Oxidation resistant coatings in combination with thermal barrier coatings on γ-TiAl alloys for high temperature applications

Kurzfassung

Providing attractive properties like low density, high specific stiffness, high specific yield strength and a good creep resistance up to high temperatures γ-TiAl alloys are considered for applications in automotive, aircraft, aerospace as well as in power generation industry with the potential to replace the presently used heavy steels and nickel-based superalloys. To extend the oxidation resistance granted up to 750°C of bare material protective coatings are commonly used. A novel approach is the use of thermal barrier coatings (TBCs) on γ-TiAl, typically applied to nickel-based superalloys. This allows to reduce the metal surface temperatures in combination with component cooling for use in high temperature range. The paper is focussed on both development of oxidation resistant coatings as well as thermal barrier coatings for gamma titanium aluminides.
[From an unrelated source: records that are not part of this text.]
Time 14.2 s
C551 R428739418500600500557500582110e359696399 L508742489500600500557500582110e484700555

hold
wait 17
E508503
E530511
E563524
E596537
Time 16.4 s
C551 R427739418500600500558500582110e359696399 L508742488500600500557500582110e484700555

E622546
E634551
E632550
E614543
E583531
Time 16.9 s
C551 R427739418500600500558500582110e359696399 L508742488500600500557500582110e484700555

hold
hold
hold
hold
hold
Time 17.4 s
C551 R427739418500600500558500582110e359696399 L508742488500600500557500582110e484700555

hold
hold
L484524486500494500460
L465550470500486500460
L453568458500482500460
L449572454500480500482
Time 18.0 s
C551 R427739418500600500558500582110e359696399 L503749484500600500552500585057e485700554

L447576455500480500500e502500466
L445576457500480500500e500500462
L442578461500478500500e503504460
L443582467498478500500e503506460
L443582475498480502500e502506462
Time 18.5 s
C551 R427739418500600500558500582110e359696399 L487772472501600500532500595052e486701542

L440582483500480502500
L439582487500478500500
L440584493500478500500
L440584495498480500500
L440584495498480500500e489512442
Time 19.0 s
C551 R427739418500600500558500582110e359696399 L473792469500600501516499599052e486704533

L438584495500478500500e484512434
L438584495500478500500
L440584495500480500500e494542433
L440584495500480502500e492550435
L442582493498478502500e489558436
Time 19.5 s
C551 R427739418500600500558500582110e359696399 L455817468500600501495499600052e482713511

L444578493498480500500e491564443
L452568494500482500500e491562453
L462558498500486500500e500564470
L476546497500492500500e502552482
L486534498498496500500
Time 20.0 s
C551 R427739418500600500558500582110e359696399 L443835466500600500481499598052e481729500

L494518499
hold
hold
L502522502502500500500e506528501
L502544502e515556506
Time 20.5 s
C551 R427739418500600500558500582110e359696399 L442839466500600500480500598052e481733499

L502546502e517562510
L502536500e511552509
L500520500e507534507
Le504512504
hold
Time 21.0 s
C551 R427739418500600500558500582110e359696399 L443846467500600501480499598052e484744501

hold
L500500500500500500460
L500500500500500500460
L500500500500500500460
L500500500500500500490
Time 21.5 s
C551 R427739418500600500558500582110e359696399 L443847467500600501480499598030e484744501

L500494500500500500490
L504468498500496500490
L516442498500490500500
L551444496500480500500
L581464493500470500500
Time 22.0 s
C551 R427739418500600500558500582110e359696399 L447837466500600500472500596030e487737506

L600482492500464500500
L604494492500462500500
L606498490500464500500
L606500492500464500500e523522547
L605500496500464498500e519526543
Ti-Al-Cr-Y nitride and metallic overlay coatings based on Ti-Al-Cr were produced by magnetron sputtering techniques. Both coatings provide excellent oxidation protection for γ-TiAl alloys in air at 750°C. EB-PVD partially-yttria-stabilized zirconia TBCs were deposited on Ti-45Al-8Nb, either pre-oxidized or coated with various "bond coats" mentioned above. The specimens were examined under cyclic conditions at 900°C and 950°C, respectively. In comparison with pure material oxidation the nitride coating reveals poor oxidation resistance even exposed at 900°C for 420 cycles whereas the Ti-Al-Cr layer shows moderate oxidation behaviour under these terms of examination up to 1100 cycles. Furthermore the effect of several deposition temperatures, 820°C and 900°C, for TBCs in combination with oxidation resistant coatings will be examined. Discussing appeared effects due to diffusion processes post-oxidation SEM/EDX analysis in combination with oxidation behaviour and lifetime of the coating systems will be presented.